TAORMINA. CASO IMPREGILO. LA SENTENZA CONFERMA TEMPESTIVITÀ DELL' AMMINISTRAZIONE

TAORMINA. CASO IMPREGILO. LA SENTENZA CONFERMA TEMPESTIVITÀ DELL' AMMINISTRAZIONE In evidenza

 Il Primo cittadino di Taormina Mario Bolognari torna sulla sentenza n. 1597/2019 del Tribunale di Messina, giudizio promosso dal Comune di Taormina con atto di citazione in opposizione al decreto ingiuntivo che l'Imprepar, nell'anno 2007, aveva ottenuto per un importo di circa 25 milioni di euro.

Il Tribunale di Messina, condividendo integralmente la tesi difensiva impostata, originariamente, dall'Avv.
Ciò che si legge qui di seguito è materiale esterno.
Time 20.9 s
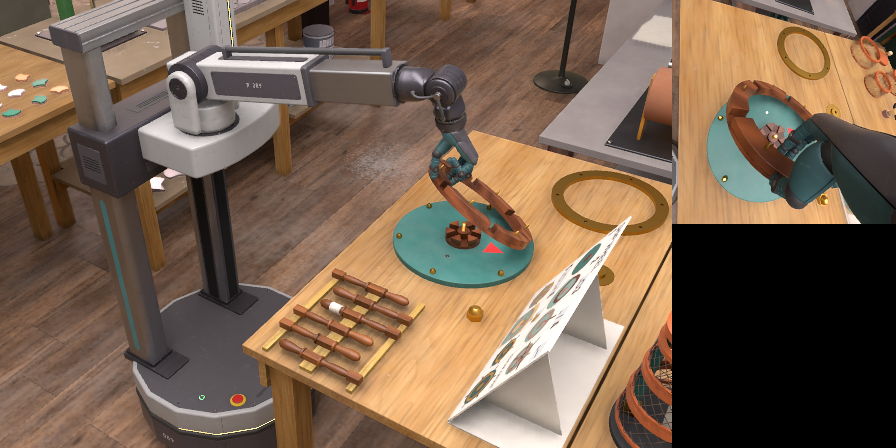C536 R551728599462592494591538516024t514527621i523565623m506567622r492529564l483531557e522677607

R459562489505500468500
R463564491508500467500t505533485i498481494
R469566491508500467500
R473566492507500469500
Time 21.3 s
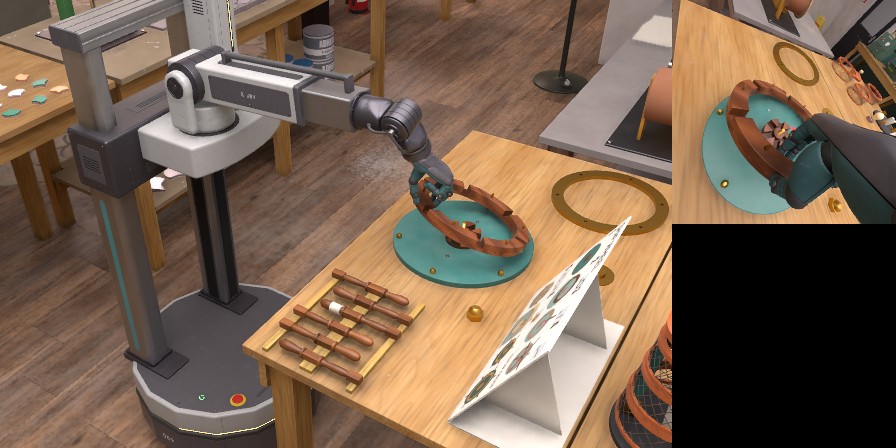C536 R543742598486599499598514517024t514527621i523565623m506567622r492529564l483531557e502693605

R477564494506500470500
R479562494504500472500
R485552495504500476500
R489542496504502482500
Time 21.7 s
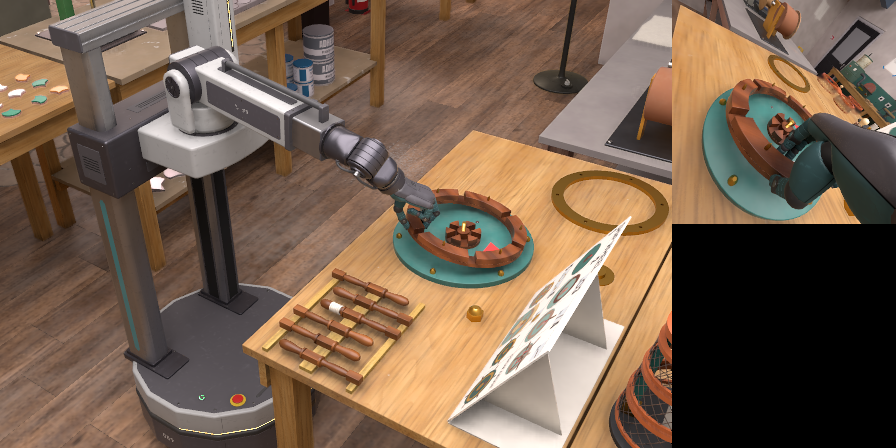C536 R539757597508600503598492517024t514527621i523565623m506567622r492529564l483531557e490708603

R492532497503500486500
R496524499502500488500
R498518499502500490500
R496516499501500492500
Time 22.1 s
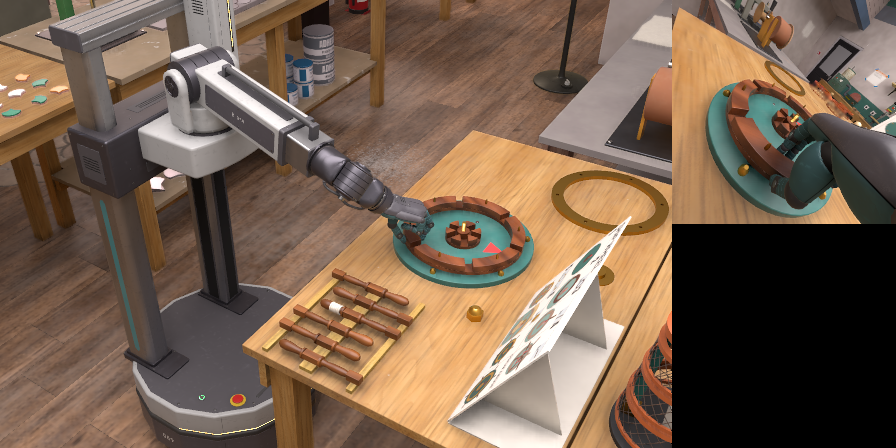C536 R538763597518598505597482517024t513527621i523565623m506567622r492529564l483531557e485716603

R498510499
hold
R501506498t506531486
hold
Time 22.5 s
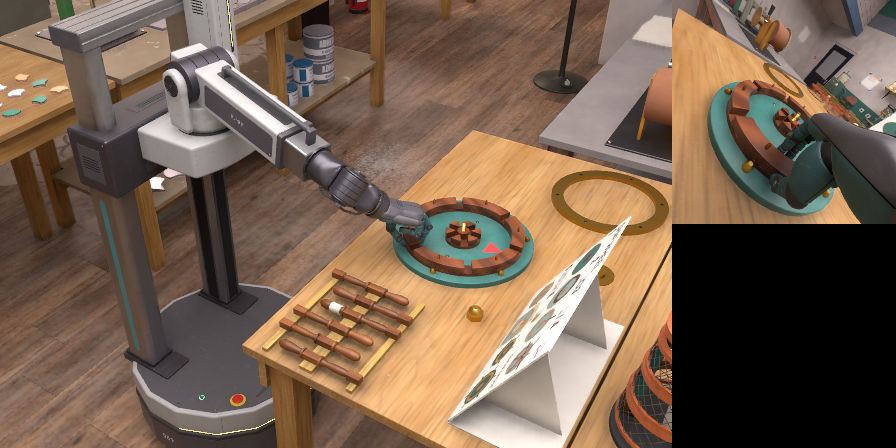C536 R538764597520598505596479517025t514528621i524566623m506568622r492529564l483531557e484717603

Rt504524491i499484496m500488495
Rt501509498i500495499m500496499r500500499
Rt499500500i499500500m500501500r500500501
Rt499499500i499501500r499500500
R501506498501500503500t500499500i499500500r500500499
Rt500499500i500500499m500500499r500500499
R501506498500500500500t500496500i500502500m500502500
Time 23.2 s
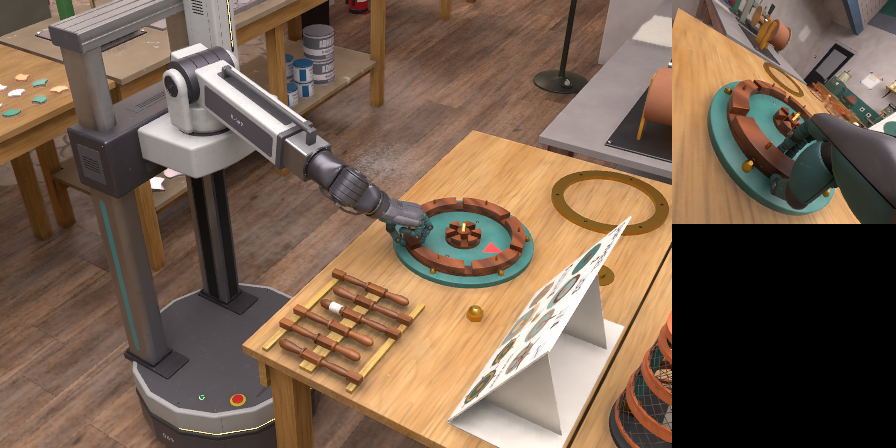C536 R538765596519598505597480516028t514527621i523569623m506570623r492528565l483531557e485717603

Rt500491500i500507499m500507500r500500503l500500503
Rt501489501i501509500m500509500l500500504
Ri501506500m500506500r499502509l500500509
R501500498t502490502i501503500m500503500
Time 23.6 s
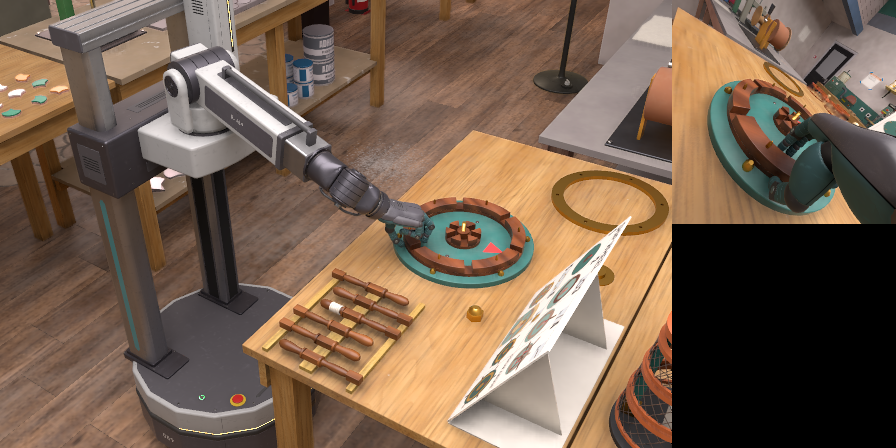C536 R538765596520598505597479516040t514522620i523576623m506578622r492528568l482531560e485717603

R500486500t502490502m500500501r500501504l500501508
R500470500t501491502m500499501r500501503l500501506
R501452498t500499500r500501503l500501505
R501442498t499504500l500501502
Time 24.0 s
Francesco Munafò, insieme con l'Avv. Andrea Scuderi, e, poi, da quest'ultimo insieme all’avv. Alessandro Munafò, in accoglimento dell'opposizione, ha revocato il decreto ingiuntivo.

“Ritengo opportuno sottolineare, afferma Bolognari,  che per un verso la sentenza conferma la tempestività e ammissibilità della opposizione al decreto ingiuntivo presentata dal Comune a suo tempo, vista la illegittimità di abbreviare i termini, così come era stato fatto. Per altro verso, è importante la parte della sentenza nella quale il Tribunale ha accolto la eccezione di arbitrato avanzata dai nostri legali, riconoscendo l’errore della Imprepar-Impregilo per avere avanzato, dopo aver scelto l’arbitrato, la domanda di condanna del Comune, attraverso il ricorso al decreto ingiuntivo, al Tribunale ordinario e non già al collegio arbitrale. Va ricordato che la via del collegio arbitrale era stata scelta proprio dalla ditta.


L’importanza di questa parte della sentenza, prosegue Bolognari,  risiede nella evidente confusione processuale nella quale l’Impregilo si muove da anni nel tentativo di far prevalere un presunto diritto al risarcimento. Se ben si ricorda, tale confusione processuale è stata sottolineata anche lo scorso anno, quando fu respinta la richiesta di esecutività della sentenza di appello relativa al lodo.”

Infine i ringraziamenti per i legali : “Devo ringraziare, unitamente all’avv. Scuderi, l’avv. Francesco Munafò, purtroppo nel frattempo venuto a mancare, che ha saputo brillantemente evidenziare l’errore commesso dalla parte avversa. Ringrazio anche l’avv. Alessandro Munafò, subentrato nel pool dei nostri legali nella fase più recente.”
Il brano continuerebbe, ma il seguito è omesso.